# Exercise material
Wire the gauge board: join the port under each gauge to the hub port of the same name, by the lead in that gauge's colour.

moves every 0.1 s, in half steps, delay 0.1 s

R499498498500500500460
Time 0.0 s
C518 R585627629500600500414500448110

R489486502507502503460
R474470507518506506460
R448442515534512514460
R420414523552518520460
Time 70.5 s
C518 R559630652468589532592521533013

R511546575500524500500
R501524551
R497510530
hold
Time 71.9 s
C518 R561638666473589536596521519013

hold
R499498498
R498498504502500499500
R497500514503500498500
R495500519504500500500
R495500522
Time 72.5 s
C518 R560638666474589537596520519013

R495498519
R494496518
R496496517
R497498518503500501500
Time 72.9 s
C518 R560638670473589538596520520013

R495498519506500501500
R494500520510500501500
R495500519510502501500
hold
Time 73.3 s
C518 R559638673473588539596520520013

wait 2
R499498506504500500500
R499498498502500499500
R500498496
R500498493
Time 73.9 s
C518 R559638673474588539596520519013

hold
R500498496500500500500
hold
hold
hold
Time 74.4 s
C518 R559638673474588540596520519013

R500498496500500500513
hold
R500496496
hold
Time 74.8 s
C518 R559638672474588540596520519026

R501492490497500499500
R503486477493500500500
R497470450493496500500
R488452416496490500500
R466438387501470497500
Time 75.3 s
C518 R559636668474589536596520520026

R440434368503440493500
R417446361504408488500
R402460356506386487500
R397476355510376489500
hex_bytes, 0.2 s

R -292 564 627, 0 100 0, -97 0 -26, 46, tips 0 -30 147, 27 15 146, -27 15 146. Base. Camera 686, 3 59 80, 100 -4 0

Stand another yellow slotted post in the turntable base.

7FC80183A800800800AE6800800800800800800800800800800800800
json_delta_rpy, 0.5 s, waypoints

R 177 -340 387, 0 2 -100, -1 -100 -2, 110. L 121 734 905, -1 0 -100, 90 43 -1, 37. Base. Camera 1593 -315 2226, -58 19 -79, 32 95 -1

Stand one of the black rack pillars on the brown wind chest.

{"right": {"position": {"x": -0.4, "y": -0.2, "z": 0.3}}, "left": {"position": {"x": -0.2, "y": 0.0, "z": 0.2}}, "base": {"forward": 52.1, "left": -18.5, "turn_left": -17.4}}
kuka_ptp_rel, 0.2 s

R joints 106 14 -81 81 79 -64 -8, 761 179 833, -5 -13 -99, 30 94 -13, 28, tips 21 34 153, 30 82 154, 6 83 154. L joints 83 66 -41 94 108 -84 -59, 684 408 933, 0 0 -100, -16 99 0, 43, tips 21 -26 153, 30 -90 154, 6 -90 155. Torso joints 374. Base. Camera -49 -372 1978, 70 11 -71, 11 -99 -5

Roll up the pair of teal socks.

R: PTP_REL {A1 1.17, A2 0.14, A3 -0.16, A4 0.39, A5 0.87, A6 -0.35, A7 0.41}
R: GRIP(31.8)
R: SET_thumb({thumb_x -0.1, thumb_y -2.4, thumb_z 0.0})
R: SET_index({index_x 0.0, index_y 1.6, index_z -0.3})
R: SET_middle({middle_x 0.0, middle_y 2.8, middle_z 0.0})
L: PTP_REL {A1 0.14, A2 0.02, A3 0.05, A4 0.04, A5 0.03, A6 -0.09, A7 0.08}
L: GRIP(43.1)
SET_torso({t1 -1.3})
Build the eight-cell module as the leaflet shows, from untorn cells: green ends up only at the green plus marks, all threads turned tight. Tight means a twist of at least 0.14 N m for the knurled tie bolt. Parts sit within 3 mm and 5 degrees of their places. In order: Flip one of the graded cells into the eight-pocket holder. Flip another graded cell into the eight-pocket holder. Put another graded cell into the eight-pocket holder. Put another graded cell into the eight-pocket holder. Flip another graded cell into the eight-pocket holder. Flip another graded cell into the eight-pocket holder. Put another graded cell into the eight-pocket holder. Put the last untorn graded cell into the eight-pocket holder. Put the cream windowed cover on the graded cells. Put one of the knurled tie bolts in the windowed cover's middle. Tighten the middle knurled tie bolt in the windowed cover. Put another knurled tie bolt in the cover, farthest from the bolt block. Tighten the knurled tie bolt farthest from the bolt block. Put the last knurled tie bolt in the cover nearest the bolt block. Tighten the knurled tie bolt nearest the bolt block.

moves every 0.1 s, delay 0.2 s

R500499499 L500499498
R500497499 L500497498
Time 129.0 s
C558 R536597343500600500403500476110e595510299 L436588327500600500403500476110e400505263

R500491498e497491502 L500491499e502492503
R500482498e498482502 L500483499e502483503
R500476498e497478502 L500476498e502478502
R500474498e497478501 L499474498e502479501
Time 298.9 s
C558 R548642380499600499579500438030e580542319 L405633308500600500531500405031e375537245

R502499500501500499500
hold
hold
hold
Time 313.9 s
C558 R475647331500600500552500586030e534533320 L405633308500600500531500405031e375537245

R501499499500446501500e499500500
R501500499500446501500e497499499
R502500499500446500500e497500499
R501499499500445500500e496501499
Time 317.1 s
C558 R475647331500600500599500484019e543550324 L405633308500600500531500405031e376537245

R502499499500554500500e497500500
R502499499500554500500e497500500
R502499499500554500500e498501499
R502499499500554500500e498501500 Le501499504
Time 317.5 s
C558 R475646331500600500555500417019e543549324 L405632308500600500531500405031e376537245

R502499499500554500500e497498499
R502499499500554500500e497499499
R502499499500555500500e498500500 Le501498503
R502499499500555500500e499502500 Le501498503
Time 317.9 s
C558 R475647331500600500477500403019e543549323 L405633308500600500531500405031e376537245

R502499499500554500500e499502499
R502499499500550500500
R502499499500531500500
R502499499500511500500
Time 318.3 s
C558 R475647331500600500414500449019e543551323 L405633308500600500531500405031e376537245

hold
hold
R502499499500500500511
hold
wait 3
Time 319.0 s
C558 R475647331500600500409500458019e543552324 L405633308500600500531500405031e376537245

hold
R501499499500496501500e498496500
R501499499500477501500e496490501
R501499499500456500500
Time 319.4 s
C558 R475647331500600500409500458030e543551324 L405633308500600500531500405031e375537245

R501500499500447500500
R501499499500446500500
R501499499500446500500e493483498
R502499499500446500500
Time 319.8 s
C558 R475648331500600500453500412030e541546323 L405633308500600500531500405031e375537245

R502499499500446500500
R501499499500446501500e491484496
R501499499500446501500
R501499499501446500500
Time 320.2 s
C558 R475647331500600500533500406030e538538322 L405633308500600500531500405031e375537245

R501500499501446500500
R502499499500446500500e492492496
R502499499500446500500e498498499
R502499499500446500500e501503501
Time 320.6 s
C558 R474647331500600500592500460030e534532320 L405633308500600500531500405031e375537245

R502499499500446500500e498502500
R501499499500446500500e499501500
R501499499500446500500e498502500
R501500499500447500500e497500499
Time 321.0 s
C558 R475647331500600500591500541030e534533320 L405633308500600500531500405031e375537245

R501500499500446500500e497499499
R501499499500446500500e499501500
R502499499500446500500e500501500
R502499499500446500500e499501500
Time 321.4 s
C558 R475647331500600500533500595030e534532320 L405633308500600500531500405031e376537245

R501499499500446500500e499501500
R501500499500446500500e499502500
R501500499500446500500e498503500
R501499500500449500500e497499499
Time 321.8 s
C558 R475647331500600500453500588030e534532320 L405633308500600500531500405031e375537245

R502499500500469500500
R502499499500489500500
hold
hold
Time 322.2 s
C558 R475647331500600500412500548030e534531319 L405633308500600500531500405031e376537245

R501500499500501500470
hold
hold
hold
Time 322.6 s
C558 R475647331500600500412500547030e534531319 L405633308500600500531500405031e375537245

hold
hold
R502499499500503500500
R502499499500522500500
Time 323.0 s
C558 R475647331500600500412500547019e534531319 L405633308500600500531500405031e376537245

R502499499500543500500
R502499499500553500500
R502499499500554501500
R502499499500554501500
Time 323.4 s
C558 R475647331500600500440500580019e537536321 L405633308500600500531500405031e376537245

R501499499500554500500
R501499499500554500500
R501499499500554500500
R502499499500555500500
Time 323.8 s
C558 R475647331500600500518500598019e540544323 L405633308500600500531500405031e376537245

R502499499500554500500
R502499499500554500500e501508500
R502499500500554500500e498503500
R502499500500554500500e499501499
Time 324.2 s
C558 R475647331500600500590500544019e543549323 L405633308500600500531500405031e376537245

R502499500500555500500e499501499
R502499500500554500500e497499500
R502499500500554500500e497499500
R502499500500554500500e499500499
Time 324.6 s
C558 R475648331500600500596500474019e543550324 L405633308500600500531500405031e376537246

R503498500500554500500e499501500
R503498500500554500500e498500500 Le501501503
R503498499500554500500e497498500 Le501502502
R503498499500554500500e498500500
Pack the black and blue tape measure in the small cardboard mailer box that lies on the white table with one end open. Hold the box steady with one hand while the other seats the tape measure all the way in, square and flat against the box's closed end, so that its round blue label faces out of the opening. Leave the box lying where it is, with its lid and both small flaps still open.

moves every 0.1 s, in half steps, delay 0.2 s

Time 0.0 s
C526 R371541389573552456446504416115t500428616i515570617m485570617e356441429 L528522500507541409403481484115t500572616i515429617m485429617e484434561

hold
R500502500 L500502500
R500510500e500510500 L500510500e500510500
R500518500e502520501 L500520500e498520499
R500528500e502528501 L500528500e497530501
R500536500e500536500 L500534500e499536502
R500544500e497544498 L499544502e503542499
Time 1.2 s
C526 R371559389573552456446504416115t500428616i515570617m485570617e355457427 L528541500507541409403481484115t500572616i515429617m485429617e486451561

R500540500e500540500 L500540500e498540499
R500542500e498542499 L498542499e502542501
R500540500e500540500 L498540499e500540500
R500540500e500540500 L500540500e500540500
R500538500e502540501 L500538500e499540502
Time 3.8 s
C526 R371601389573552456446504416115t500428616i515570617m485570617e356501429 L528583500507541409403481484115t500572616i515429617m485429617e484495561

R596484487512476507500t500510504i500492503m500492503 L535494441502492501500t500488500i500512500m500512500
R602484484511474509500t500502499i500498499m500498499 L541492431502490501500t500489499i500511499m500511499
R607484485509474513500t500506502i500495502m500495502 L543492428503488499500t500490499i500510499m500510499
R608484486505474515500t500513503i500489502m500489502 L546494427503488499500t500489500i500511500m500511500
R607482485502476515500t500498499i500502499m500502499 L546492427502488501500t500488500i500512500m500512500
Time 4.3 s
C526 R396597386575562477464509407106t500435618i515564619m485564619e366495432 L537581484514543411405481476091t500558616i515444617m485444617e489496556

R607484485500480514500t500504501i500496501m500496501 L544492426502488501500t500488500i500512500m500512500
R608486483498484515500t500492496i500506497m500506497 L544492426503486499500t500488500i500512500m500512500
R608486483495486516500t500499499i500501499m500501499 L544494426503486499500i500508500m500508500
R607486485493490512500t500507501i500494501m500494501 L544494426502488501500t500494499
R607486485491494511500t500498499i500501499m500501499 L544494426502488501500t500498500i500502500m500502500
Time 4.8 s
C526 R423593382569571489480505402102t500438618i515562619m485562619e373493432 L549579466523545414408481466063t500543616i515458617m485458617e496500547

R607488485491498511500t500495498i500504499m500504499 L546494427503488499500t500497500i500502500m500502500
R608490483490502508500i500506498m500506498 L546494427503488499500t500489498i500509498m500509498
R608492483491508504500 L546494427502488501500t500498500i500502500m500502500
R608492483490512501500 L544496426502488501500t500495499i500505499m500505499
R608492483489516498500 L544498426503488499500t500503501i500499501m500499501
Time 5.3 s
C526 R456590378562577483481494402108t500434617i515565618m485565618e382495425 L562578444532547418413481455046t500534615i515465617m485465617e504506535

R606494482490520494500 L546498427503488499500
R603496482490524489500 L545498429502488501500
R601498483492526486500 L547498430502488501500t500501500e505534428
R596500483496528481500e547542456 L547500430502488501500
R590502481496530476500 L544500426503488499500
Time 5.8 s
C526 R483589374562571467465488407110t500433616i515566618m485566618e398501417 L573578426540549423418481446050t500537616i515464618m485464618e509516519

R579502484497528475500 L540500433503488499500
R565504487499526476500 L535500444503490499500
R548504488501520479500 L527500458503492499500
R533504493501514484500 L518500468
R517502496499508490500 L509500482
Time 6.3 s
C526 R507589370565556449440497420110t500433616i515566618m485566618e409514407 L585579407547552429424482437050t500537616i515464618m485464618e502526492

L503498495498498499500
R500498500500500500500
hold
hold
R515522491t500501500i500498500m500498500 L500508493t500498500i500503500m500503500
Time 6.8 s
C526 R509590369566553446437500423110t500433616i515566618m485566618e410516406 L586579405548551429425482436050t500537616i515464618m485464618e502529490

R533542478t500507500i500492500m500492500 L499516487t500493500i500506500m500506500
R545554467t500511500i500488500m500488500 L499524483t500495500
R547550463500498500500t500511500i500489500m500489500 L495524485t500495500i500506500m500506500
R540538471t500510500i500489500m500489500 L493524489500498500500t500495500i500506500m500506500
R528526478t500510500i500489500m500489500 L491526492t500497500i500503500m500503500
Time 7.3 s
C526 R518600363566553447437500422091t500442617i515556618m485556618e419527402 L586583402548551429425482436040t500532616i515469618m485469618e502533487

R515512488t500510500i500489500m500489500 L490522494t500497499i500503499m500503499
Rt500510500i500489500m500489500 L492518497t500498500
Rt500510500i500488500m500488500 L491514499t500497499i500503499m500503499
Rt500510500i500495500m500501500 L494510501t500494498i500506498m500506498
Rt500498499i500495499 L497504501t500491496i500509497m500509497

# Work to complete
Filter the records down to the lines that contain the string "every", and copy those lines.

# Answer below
moves every 0.1 s, in half steps, delay 0.1 s
moves every 0.1 s, delay 0.2 s
moves every 0.1 s, in half steps, delay 0.2 s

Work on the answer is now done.